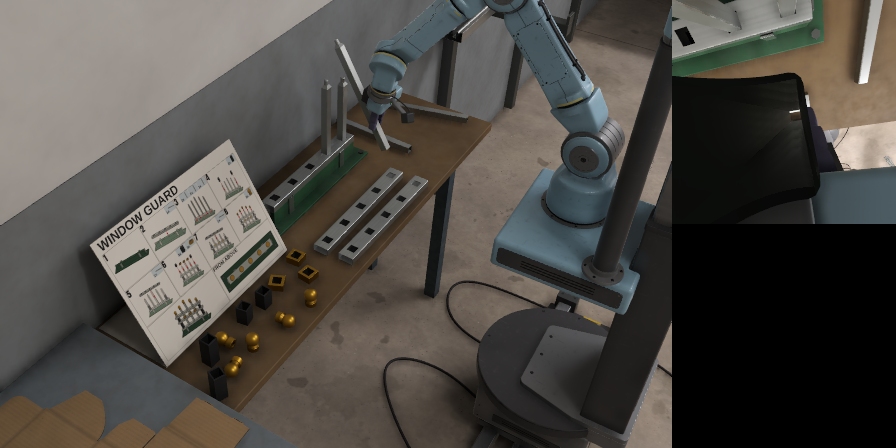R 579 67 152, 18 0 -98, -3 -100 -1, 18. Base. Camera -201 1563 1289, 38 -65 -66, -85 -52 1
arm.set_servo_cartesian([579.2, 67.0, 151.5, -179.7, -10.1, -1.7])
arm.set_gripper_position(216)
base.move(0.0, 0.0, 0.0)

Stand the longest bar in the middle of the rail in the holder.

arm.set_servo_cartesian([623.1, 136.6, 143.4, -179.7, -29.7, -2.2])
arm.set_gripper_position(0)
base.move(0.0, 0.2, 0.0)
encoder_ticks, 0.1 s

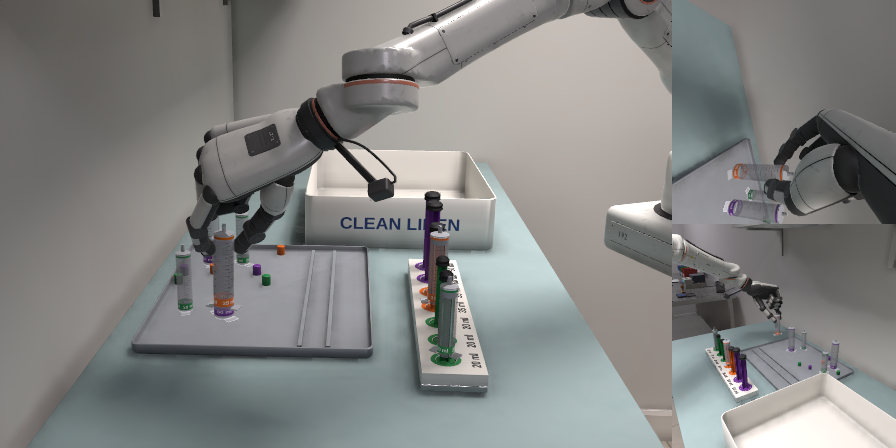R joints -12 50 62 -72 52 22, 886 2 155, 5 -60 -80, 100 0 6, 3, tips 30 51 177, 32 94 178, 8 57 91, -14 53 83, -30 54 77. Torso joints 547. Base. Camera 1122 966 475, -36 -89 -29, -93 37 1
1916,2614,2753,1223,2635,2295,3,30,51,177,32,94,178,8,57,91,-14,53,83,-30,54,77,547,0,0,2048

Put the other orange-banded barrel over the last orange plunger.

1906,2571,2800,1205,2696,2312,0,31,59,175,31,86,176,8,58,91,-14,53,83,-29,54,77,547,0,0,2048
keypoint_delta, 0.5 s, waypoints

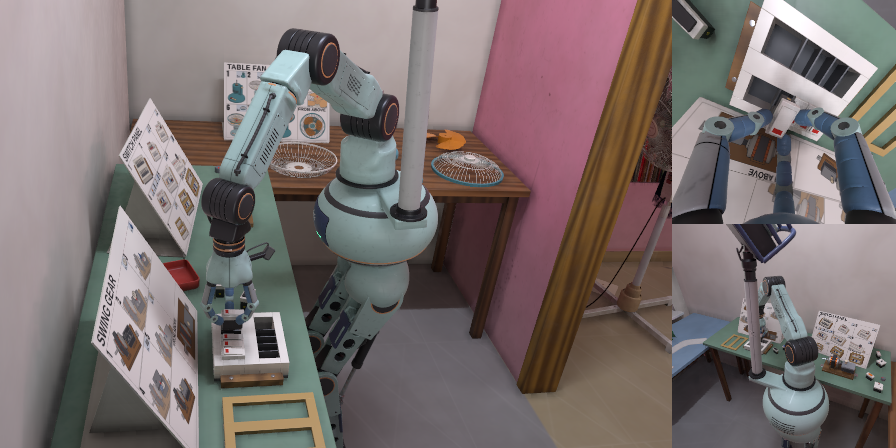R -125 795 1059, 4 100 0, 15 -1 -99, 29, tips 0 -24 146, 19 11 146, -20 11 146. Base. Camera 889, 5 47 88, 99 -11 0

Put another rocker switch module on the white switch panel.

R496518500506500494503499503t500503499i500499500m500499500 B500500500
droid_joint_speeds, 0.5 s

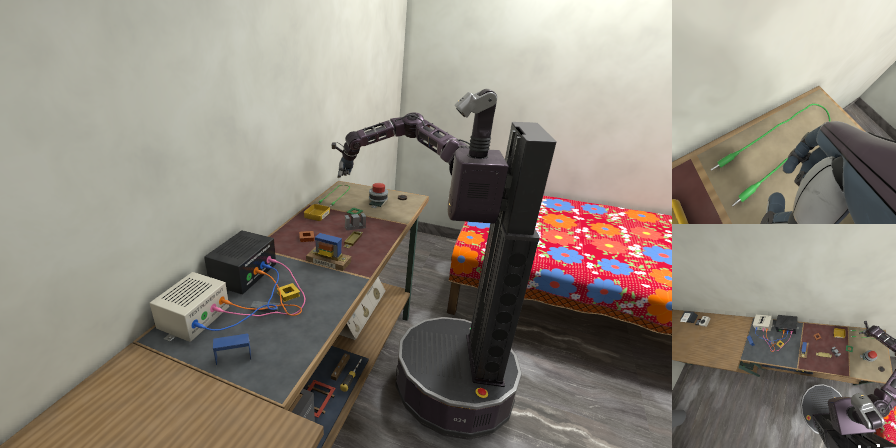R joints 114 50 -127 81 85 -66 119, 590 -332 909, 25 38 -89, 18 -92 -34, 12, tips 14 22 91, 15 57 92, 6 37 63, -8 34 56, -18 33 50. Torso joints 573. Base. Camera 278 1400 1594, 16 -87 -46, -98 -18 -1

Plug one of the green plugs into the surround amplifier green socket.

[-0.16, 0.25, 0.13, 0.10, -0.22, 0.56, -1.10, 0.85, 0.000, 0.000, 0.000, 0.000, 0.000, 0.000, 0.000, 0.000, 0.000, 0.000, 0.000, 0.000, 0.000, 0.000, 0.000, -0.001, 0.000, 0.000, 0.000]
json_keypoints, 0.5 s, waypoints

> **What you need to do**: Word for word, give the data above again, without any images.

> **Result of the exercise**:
R 579 67 152, 18 0 -98, -3 -100 -1, 18. Base. Camera -201 1563 1289, 38 -65 -66, -85 -52 1
arm.set_servo_cartesian([579.2, 67.0, 151.5, -179.7, -10.1, -1.7])
arm.set_gripper_position(216)
base.move(0.0, 0.0, 0.0)

Stand the longest bar in the middle of the rail in the holder.

arm.set_servo_cartesian([623.1, 136.6, 143.4, -179.7, -29.7, -2.2])
arm.set_gripper_position(0)
base.move(0.0, 0.2, 0.0)
encoder_ticks, 0.1 s

R joints -12 50 62 -72 52 22, 886 2 155, 5 -60 -80, 100 0 6, 3, tips 30 51 177, 32 94 178, 8 57 91, -14 53 83, -30 54 77. Torso joints 547. Base. Camera 1122 966 475, -36 -89 -29, -93 37 1
1916,2614,2753,1223,2635,2295,3,30,51,177,32,94,178,8,57,91,-14,53,83,-30,54,77,547,0,0,2048

Put the other orange-banded barrel over the last orange plunger.

1906,2571,2800,1205,2696,2312,0,31,59,175,31,86,176,8,58,91,-14,53,83,-29,54,77,547,0,0,2048
keypoint_delta, 0.5 s, waypoints

R -125 795 1059, 4 100 0, 15 -1 -99, 29, tips 0 -24 146, 19 11 146, -20 11 146. Base. Camera 889, 5 47 88, 99 -11 0

Put another rocker switch module on the white switch panel.

R496518500506500494503499503t500503499i500499500m500499500 B500500500
droid_joint_speeds, 0.5 s

R joints 114 50 -127 81 85 -66 119, 590 -332 909, 25 38 -89, 18 -92 -34, 12, tips 14 22 91, 15 57 92, 6 37 63, -8 34 56, -18 33 50. Torso joints 573. Base. Camera 278 1400 1594, 16 -87 -46, -98 -18 -1

Plug one of the green plugs into the surround amplifier green socket.

[-0.16, 0.25, 0.13, 0.10, -0.22, 0.56, -1.10, 0.85, 0.000, 0.000, 0.000, 0.000, 0.000, 0.000, 0.000, 0.000, 0.000, 0.000, 0.000, 0.000, 0.000, 0.000, 0.000, -0.001, 0.000, 0.000, 0.000]
json_keypoints, 0.5 s, waypoints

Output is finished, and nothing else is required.